Map items to parallel workers

from pipd import Pipe

pipe = Pipe(1, 2, 3).map(lambda x: x * 2, num_workers=2) # parallel map (note: order is not guaranteed)
list(pipe) == [2, 4, 6]

filter

from pipd import Pipe

pipe = Pipe(1, 2, 3).filter(lambda x: x != 1)
list(pipe) == [2, 3]

side

Applies a function on each item in the pipeline without changing the item, useful for logging, saving state, etc.

from pipd import Pipe

pipe = Pipe(1, 2, 3).side(lambda x: print('side', x))
it = iter(pipe)
print(next(it))
print(next(it))
Show output
side 1
1
side 2
2

batch

from pipd import Pipe

pipe = Pipe(1, 2, 3, 4, 5).batch(2)
list(pipe) == [[1, 2], [3, 4], [5]]

unbatch

from pipd import Pipe

pipe = Pipe([1, 2], [3], [4, 5]).unbatch()
list(pipe) == [1, 2, 3, 4, 5]

log

from pipd import Pipe

pipe = Pipe(range(10)).log()
list(pipe) # runs the pipeline
Show output
0
1
2
3
4
5
6
7
8
9

limit

from pipd import Pipe

pipe = Pipe(range(10)).limit(5).log()
list(pipe) == [0, 1, 2, 3, 4]

repeat

from pipd import Pipe

pipe = Pipe(1, 2, 3).repeat(2)
list(pipe) == [1, 2, 3, 1, 2, 3]

sleep

Useful for debugging a pipeline that runs too fast.

from pipd import Pipe

pipe = Pipe(range(5)).sleep(0.1).log()
list(pipe) # runs the pipeline
Show output
0 # sleep for 0.1 seconds
1 # sleep for 0.1 seconds
2 # sleep for 0.1 seconds
3 # sleep for 0.1 seconds
4 # sleep for 0.1 seconds

tqdm

Shows a progress bar for the pipeline, useful to check how many s/it a pipeline is running at. Requires tqdm to be installed.

from pipd import Pipe

pipe = Pipe(range(5)).sleep(1).tqdm()
print(list(pipe))
Show output
0it [00:00, ?it/s]
1it [00:01,  1.01s/it]
2it [00:02,  1.01s/it]
3it [00:03,  1.01s/it]
4it [00:04,  1.00s/it]
5it [00:05,  1.01s/it]

[0, 1, 2, 3, 4]

mix

Mixes iterators or pipes together, either interleaved or random.

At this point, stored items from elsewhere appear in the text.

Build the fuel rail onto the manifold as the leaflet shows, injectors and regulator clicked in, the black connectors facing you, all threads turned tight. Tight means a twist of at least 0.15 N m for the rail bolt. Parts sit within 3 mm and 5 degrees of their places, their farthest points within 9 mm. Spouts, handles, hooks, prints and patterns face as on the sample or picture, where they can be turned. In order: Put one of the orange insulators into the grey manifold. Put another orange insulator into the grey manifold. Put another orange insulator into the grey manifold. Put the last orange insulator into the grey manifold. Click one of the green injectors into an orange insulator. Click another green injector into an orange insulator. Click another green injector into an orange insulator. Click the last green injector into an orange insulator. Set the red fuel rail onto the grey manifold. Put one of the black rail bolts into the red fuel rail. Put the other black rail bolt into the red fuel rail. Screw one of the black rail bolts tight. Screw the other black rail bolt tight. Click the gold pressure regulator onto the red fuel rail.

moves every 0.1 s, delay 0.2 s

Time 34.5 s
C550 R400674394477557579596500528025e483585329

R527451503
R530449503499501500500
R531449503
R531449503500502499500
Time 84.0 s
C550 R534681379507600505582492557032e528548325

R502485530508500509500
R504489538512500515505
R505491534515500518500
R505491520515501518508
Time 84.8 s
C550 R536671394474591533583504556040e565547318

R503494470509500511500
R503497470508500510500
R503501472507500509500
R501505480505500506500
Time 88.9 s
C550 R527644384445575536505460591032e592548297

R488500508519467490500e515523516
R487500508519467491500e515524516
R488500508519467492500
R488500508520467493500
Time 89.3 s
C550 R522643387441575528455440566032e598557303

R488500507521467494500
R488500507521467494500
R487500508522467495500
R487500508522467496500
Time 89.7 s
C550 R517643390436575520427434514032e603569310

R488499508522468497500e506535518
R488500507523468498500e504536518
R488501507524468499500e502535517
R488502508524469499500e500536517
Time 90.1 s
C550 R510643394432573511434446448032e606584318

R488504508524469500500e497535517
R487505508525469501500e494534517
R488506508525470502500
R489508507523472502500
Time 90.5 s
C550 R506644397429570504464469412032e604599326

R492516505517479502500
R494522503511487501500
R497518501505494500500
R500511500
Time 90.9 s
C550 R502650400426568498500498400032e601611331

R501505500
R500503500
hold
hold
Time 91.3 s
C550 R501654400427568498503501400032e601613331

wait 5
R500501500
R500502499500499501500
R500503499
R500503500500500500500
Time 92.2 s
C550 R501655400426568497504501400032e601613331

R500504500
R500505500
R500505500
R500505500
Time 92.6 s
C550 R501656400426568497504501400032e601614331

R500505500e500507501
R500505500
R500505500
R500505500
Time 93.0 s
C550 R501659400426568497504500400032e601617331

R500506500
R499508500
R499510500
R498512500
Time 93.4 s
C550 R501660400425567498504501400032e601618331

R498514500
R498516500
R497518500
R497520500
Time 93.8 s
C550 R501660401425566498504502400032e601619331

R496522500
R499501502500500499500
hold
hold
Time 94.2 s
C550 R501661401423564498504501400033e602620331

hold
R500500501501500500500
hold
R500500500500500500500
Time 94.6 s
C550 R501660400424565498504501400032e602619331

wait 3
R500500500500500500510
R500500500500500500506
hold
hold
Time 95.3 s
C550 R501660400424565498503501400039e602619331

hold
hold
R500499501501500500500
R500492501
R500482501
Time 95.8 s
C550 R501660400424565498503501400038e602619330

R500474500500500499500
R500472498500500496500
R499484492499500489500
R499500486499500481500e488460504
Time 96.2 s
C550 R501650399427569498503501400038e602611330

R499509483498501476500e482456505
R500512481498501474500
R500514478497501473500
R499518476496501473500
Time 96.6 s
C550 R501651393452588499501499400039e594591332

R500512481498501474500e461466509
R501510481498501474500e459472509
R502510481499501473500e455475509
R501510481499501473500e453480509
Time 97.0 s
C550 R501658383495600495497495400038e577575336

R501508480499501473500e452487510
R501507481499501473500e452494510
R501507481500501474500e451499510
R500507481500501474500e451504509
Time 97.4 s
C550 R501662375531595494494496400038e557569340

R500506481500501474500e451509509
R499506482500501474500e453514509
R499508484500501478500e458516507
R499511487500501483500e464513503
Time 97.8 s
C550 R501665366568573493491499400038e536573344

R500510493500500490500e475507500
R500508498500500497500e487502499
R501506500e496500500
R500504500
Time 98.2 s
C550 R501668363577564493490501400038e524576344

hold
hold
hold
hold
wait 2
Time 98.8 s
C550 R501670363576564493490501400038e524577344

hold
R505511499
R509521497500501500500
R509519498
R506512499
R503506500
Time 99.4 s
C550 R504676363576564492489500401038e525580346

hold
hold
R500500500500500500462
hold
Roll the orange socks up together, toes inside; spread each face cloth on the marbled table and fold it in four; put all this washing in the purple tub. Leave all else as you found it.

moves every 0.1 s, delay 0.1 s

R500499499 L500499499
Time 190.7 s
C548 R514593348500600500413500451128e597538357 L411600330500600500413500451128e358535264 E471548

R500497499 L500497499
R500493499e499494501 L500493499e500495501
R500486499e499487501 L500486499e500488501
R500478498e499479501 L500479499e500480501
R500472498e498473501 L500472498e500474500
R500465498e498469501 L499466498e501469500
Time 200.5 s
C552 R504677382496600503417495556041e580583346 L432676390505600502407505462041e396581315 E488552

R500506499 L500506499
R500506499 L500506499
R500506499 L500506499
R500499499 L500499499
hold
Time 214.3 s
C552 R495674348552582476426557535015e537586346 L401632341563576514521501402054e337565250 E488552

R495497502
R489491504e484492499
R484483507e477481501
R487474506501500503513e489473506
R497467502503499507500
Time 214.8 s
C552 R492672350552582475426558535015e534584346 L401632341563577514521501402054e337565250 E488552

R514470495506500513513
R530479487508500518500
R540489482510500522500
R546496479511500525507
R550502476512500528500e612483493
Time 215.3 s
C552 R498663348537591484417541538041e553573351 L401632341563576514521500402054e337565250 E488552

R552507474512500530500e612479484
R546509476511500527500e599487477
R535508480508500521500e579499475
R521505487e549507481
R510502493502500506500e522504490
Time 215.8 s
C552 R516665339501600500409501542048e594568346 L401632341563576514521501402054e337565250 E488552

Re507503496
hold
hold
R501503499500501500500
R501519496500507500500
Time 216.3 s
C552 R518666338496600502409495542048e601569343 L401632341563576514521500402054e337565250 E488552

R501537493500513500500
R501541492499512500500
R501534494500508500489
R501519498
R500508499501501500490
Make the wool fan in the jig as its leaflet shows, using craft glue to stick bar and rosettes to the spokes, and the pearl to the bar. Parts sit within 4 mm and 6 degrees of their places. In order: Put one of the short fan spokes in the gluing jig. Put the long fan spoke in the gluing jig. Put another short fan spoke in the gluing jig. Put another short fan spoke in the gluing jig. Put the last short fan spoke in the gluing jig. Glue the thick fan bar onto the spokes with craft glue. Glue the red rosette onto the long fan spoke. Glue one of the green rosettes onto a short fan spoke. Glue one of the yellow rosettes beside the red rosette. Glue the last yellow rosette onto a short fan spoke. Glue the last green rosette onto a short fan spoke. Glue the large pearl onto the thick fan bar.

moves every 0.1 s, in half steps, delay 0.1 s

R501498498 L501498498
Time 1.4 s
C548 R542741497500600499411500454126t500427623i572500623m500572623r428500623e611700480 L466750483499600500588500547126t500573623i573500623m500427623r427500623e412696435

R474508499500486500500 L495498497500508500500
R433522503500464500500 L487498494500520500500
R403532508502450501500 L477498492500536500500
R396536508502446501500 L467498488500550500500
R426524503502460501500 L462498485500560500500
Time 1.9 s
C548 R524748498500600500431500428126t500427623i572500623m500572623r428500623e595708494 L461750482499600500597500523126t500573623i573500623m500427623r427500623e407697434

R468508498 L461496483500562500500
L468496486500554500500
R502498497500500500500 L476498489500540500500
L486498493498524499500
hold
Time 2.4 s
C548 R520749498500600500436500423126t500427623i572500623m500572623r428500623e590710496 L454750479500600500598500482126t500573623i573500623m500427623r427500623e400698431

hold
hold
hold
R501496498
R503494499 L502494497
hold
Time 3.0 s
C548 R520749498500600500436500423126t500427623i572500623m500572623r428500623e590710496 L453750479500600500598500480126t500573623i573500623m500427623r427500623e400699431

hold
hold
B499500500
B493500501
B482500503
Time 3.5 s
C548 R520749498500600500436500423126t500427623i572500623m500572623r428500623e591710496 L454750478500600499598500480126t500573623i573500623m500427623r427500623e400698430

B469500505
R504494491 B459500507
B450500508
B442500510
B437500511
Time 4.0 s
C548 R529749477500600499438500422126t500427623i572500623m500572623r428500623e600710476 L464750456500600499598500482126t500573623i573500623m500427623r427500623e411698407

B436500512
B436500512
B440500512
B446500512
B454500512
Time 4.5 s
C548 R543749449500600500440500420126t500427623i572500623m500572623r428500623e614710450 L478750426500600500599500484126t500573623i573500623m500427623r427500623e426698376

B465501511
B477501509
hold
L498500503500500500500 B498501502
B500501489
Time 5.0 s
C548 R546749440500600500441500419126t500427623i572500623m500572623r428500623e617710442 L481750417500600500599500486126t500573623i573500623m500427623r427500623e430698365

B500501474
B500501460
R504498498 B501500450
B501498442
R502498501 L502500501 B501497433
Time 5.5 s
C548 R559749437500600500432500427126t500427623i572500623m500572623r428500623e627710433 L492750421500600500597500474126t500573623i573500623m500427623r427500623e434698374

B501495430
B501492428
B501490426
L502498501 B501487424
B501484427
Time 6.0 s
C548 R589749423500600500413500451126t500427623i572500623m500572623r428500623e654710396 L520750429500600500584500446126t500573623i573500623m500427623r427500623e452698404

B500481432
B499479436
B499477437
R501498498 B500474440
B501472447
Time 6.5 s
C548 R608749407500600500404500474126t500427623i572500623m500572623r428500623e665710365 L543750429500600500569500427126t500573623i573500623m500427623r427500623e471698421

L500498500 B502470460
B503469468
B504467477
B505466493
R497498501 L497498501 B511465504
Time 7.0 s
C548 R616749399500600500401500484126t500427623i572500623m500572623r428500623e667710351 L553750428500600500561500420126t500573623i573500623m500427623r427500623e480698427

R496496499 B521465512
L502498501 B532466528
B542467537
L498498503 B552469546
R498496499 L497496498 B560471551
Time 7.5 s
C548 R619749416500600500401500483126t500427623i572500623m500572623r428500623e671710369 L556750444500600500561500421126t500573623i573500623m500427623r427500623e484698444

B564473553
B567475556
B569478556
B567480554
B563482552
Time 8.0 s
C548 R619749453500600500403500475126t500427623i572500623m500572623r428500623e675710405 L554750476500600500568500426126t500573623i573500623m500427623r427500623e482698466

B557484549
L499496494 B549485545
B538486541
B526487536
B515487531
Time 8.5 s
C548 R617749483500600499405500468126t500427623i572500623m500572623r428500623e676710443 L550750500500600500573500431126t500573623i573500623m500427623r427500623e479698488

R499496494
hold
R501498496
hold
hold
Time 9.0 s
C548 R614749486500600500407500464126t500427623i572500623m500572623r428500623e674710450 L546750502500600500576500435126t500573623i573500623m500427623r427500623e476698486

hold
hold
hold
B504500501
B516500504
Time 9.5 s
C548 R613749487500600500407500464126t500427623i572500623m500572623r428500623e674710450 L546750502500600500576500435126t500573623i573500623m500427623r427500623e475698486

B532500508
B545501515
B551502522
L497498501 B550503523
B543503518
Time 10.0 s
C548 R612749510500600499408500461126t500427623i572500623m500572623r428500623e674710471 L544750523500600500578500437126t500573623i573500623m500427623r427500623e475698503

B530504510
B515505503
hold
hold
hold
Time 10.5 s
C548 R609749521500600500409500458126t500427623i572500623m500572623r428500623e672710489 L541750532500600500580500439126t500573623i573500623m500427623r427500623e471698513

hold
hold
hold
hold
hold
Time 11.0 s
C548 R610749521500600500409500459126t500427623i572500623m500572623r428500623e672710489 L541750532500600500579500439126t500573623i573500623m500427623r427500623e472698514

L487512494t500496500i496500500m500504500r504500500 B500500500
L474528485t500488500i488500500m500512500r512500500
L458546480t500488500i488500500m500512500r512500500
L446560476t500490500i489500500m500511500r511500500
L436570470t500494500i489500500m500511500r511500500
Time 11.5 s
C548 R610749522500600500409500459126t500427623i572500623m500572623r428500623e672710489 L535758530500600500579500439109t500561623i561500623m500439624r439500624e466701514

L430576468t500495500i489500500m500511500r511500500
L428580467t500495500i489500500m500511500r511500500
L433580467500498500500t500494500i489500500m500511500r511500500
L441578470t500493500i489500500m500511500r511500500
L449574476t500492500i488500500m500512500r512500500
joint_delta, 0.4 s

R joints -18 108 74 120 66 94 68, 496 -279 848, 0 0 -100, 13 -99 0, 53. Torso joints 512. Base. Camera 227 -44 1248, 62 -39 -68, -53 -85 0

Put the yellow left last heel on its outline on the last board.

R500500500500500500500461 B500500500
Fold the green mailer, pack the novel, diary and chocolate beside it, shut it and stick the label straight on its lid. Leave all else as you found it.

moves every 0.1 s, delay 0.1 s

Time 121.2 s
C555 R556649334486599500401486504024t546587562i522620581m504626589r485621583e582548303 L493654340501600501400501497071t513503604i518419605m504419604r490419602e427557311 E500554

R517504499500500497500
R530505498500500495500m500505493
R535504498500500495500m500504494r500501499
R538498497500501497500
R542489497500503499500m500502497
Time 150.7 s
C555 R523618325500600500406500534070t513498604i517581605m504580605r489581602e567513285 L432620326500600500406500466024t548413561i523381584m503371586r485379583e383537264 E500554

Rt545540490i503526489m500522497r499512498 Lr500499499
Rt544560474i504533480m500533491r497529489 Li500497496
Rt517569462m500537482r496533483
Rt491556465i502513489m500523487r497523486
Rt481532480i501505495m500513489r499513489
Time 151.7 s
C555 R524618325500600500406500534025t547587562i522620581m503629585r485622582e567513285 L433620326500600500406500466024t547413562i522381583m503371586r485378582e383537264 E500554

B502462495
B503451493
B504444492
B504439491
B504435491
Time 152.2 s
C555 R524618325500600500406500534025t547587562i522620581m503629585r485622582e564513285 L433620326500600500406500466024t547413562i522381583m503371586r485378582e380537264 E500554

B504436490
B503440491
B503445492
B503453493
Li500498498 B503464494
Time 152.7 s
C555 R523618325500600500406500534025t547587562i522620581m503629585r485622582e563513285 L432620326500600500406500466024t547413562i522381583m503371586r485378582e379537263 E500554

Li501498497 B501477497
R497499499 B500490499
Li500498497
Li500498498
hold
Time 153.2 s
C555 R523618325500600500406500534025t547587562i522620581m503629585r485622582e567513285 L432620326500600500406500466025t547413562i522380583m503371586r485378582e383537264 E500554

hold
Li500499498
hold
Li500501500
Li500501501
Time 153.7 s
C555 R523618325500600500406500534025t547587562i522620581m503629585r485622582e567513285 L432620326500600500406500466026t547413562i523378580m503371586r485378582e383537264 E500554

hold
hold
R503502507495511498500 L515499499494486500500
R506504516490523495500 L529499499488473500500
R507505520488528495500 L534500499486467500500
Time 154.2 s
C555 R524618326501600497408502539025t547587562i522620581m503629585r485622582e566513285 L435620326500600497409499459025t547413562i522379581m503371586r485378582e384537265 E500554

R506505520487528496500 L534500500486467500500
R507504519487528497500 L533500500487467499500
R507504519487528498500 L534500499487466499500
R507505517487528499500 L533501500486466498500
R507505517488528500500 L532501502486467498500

from pipd import Pipe, Mix

pipe = Pipe.mix([1, 2, 3], ['a', 'b', 'c'])
# or
pipe = Mix([1, 2, 3], ['a', 'b', 'c'])
list(pipe) == [1, 'a', 2, 'b', 3, 'c']
from pipd import Pipe

pipe = Pipe.mix(
    Pipe(1, 2, 3),
    Pipe('a', 'b', 'c'),
    random=True # randomize from which iterator/pipe to take the next item
)
list(pipe) == [1, 2, 'a', 'b', 3, 'c']

map_key

from pipd import Pipe

pipe = Pipe([{'a': 1, 'b': 2}, {'a': 2, 'b': 4}]).map_key('a', lambda x: x + 1)
list(pipe) == [{'a': 2, 'b': 2}, {'a': 3, 'b': 4}]

shuffle

from pipd import Pipe

pipe = Pipe(range(10)).shuffle(size=5) # Shuffle buffer has size 5
list(pipe) == [3, 5, 6, 0, 2, 4, 1, 7, 8, 9]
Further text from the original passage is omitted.